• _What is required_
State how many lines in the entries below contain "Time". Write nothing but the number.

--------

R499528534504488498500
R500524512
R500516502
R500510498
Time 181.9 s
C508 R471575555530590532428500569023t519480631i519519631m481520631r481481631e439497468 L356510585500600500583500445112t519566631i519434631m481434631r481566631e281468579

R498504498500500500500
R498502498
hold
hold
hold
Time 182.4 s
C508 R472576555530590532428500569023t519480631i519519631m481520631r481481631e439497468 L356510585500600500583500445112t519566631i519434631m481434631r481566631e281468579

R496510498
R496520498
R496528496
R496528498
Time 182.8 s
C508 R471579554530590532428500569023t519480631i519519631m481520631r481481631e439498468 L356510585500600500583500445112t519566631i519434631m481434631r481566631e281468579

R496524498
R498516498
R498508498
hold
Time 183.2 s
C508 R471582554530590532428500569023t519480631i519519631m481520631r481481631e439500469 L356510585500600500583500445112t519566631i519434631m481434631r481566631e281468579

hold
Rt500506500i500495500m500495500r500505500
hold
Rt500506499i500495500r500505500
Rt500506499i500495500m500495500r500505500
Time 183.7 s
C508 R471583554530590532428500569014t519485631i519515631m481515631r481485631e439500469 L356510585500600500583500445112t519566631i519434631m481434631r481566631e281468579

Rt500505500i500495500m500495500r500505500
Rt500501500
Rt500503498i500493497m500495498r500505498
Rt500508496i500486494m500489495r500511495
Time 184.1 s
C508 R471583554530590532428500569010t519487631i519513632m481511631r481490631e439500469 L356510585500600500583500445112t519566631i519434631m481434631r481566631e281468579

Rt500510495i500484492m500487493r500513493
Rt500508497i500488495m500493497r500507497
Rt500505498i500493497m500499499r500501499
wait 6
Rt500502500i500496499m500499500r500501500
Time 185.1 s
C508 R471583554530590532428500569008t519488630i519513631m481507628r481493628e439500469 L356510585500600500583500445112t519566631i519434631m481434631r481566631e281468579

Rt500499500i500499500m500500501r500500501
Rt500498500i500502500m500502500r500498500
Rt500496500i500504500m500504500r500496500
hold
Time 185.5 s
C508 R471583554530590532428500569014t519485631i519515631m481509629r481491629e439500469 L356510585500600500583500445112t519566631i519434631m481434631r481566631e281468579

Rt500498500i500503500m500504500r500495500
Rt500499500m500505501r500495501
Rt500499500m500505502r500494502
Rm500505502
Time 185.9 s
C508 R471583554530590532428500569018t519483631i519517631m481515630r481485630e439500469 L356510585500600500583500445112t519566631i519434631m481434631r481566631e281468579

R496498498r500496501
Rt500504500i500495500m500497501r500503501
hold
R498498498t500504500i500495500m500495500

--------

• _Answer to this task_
9